Before deleting an app that stores data locally — particularly games without cloud saves — it's worth checking whether a backup or sync option exists within the app itself.

Can You Delete Built-In Apple Apps?

Yes, most Apple built-in apps can be deleted on iPadOS 12 and later, including apps like Podcasts, Tips, FaceTime, and Stocks. However, a small set of core system apps cannot be removed — these include Settings, Safari on some configurations, and apps tied to fundamental device functions. Attempting to delete them simply won't present a "Delete App" option.

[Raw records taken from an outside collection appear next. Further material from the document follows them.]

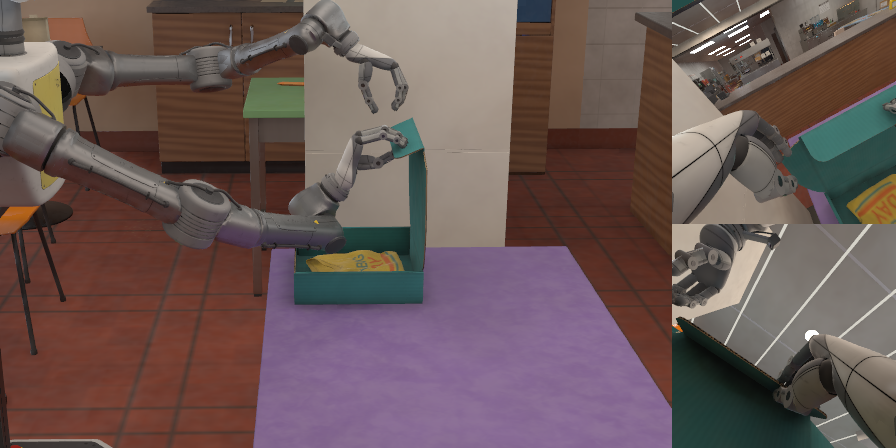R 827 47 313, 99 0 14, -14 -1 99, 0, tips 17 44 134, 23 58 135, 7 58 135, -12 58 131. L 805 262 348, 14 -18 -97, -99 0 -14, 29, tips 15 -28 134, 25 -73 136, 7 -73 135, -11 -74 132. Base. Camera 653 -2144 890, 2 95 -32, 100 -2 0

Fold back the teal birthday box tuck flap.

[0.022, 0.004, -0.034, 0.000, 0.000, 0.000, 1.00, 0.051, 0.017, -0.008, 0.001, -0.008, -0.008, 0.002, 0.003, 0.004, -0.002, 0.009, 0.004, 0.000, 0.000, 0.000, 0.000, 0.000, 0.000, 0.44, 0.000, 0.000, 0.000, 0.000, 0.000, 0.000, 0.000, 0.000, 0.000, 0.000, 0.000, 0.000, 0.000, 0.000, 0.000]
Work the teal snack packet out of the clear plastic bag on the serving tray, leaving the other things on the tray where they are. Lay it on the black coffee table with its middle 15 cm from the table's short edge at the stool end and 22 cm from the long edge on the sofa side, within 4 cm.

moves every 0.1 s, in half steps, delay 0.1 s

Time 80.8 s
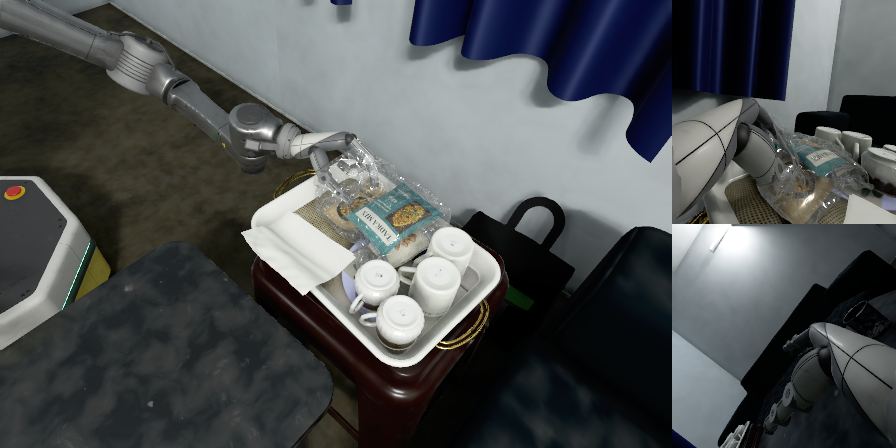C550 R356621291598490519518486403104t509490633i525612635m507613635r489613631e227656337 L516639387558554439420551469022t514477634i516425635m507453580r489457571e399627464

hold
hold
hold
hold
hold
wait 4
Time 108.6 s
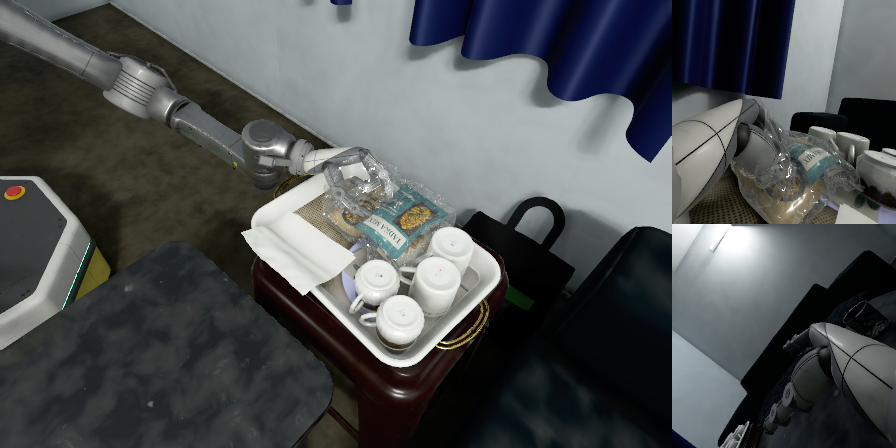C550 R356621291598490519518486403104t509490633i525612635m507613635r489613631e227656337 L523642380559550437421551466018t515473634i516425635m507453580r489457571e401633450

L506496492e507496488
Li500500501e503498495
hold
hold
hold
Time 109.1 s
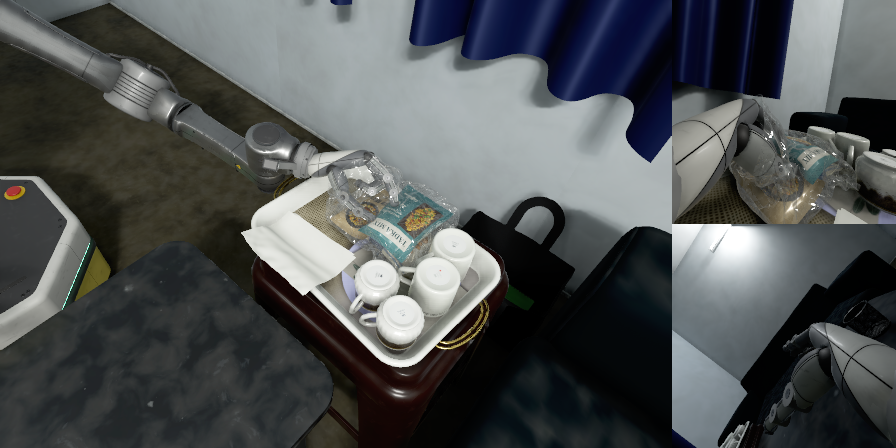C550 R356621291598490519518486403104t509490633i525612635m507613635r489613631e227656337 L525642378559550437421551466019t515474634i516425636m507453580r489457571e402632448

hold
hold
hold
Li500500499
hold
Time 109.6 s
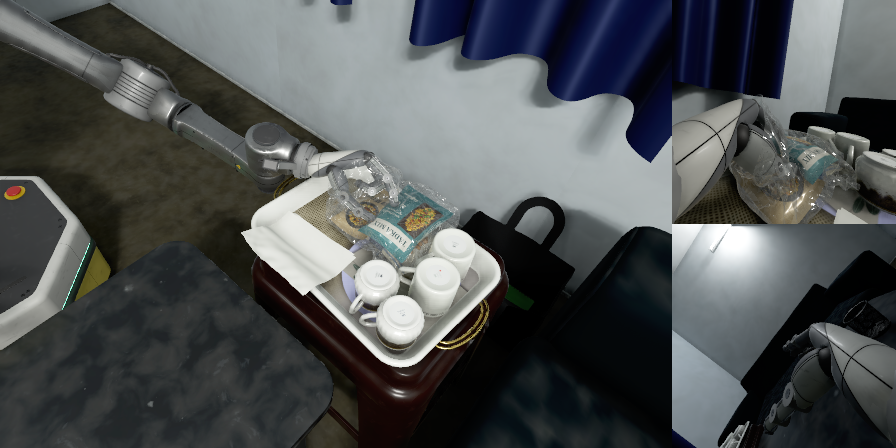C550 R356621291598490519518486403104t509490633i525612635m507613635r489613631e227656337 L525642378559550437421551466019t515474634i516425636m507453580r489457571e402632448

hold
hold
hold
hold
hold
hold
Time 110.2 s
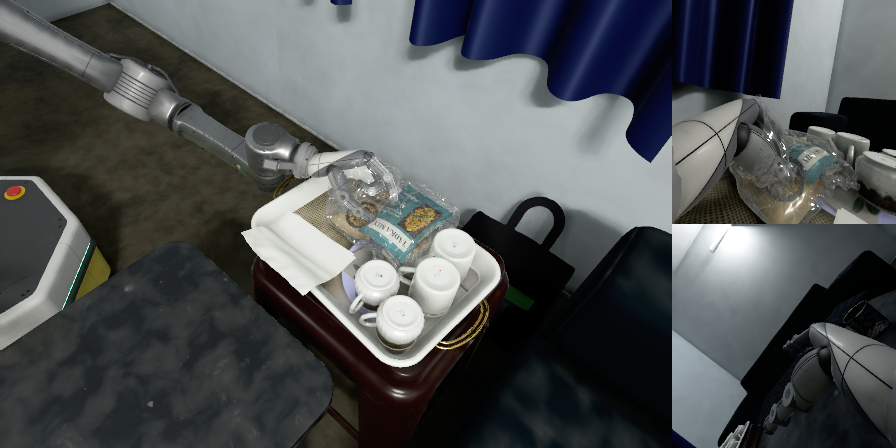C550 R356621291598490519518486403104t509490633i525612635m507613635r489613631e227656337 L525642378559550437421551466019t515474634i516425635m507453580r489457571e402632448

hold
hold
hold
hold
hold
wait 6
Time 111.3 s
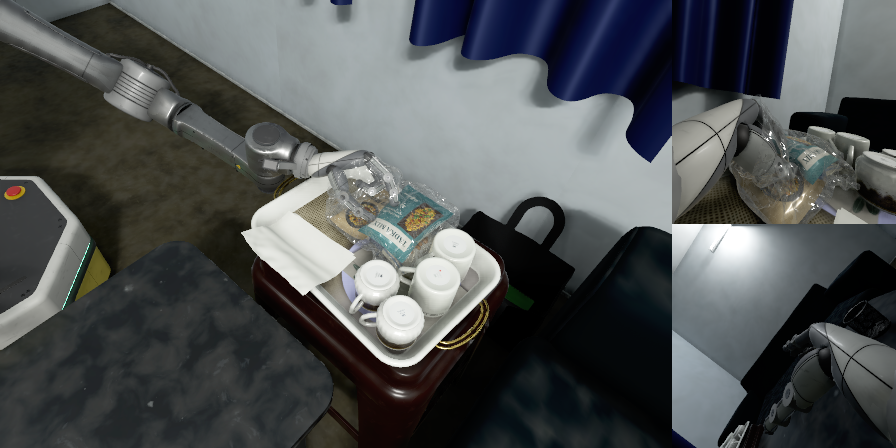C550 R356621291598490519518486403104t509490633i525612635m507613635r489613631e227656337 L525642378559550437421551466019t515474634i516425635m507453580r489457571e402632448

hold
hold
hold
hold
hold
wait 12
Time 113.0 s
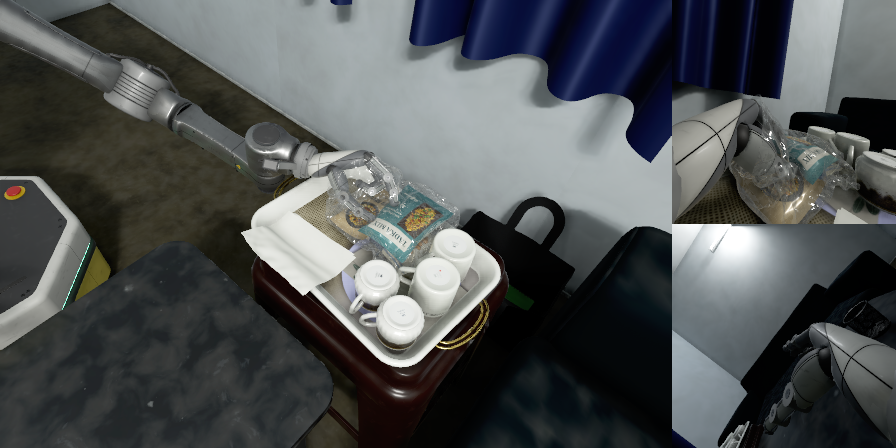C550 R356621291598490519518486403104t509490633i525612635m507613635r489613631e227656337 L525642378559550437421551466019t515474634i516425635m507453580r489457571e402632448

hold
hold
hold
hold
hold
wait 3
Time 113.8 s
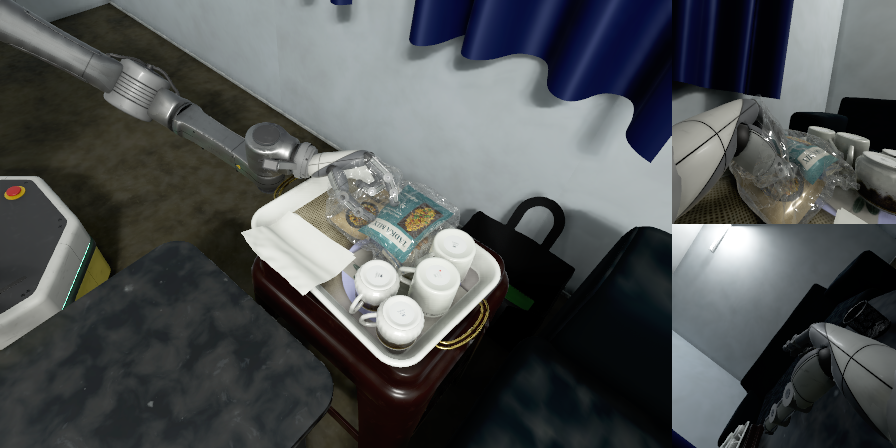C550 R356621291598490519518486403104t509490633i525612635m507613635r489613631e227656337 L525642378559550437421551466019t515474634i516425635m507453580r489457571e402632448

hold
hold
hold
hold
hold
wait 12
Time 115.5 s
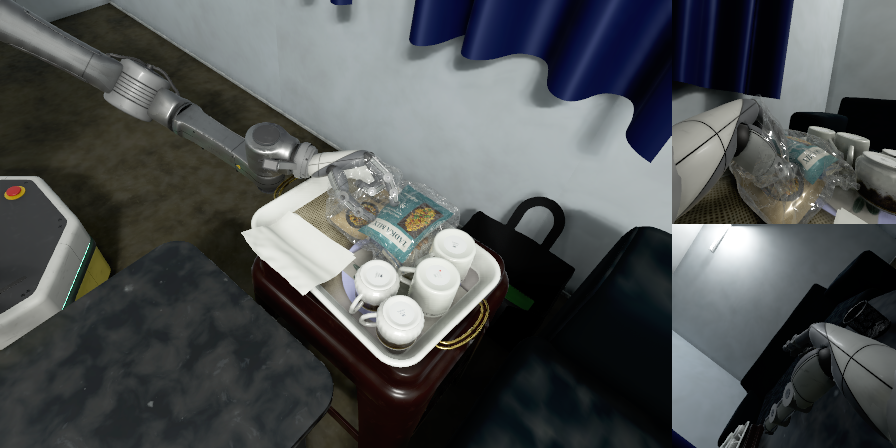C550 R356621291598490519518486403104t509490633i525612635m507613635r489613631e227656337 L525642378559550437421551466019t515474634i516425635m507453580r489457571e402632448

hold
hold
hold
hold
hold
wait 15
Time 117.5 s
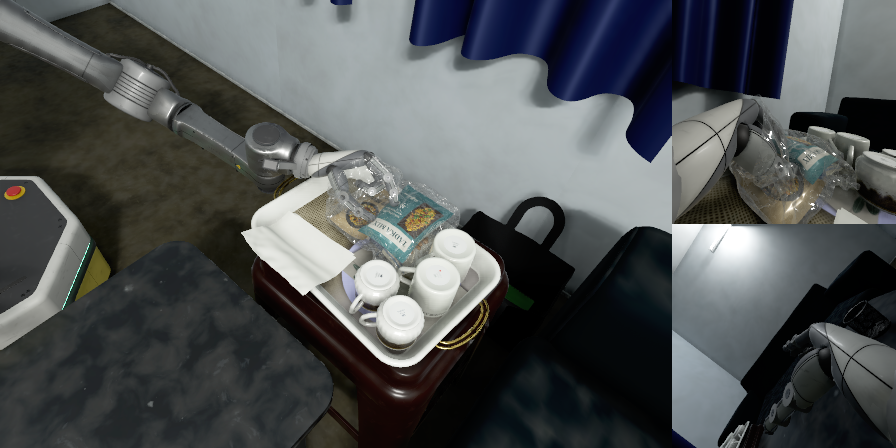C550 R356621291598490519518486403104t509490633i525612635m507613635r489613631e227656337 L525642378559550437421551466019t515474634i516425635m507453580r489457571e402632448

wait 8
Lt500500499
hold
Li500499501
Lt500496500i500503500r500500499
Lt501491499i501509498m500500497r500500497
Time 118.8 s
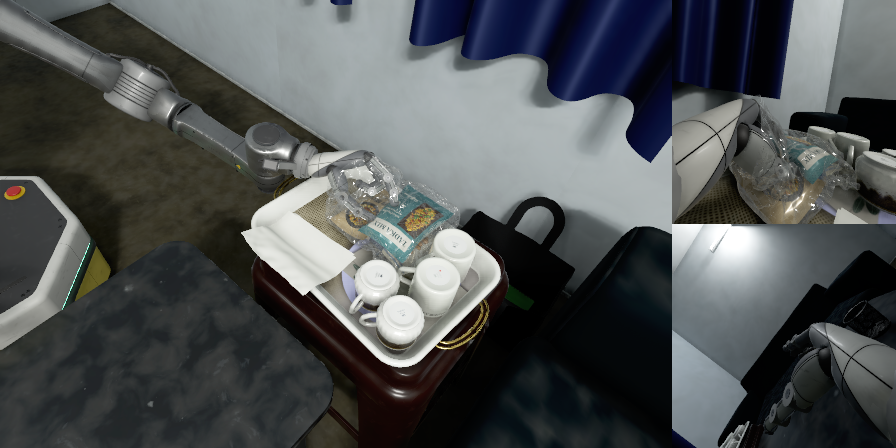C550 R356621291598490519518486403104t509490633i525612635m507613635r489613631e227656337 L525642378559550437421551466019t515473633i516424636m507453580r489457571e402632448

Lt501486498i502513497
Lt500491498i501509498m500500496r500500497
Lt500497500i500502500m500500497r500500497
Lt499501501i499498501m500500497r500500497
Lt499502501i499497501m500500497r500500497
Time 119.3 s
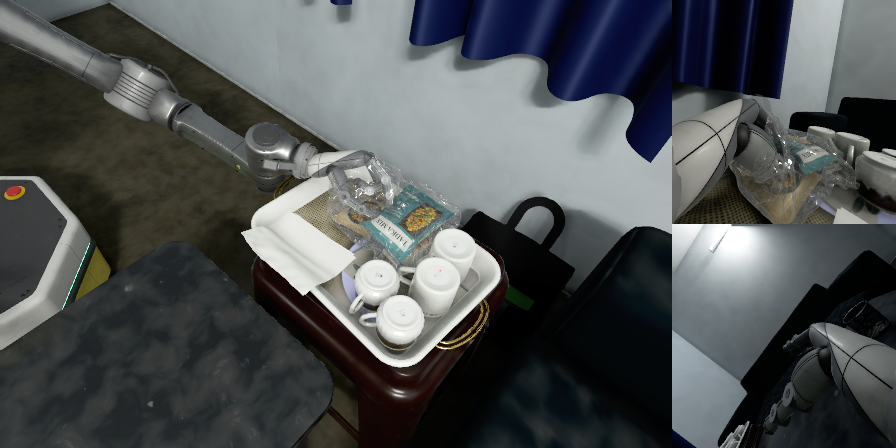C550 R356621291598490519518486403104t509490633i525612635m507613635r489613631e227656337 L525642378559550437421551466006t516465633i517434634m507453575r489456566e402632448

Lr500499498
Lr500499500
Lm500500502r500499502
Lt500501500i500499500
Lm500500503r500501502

Deleted Apple apps can always be reinstalled for free from the App Store by searching their name.

The Variables That Affect Which Method Works Best for You

Several factors shape how app deletion actually plays out on your specific device:

  • iPadOS version — the context menu versus jiggle mode difference is significant if you're on an older device that hasn't been updated
  • Storage capacity — iPads with 64GB or less benefit more from understanding the offload option versus full deletion
  • Whether apps sync externally — determines whether deleting is truly reversible without losing progress or files
  • Device management status — iPads enrolled in Mobile Device Management (MDM) through schools or employers may restrict which apps can be removed and how

The method that suits a student managing a school-issued iPad looks quite different from what works for someone reorganizing a personal device with hundreds of personal apps and downloaded media.